In the supplemental data added by the column indicator matrix, fourth time point (after 6weeks) is as time passes from 4 weeks to 6 weeks, the normal (4weeks.N → 6weeks.N) becomes closer to the new drug, and abnormal (4weeks.Ab → 6weeks.Ab) becomes closer to the standard drug. That is, the effect of drugs still increases over time. This can also be confirmed in Table 4.2. Table 4.2 is shown that the normal response proportion at the fourth time point (after 6 weeks) by combinations of diagnosis and drug. The drug effect according to diagnosis shows that 6 weeks more normal proportion increased than after 4 weeks. Also we can see the new drug is more effective than standard drug, and mild is more effective than severe.
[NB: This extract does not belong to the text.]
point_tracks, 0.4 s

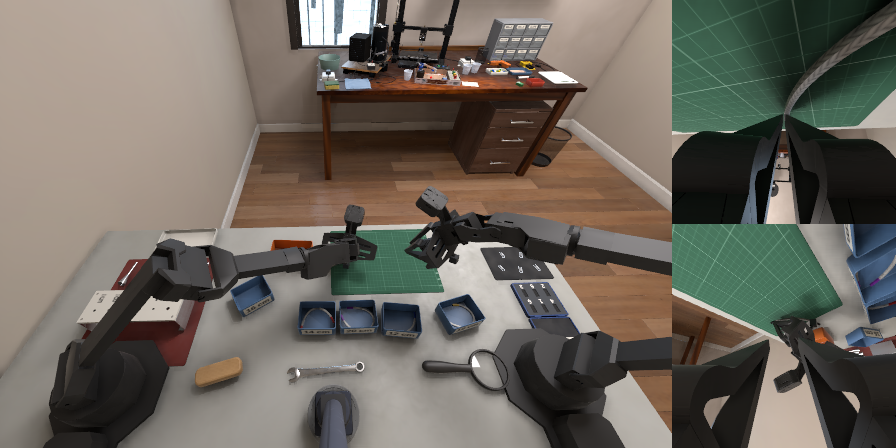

Next, we can consider combination to sex and fourth time point added by the supplementary column indicator matrix. Normal at the fourth time point (6weeks.N) and Male on the left side of the first axis, showing homogeneity with New drug, Mild, and Normal (1week.2, 2weeks.2, and 4weeks.2). On the contrary, abnormal at the fourth time point (6weeks.Ab) and Female on the right side of the first axis, showing homogeneity with Standard, Severe, and Abnormal (1week.Ab, 2weeks.Ab, and 4weeks.Ab). Therefore, if patients take a new drug, have mild initial depression, and are a male, they are more likely to be normal. And if patients take a standard drug, have severe initial depression, and are female, they are more likely to be abnormal.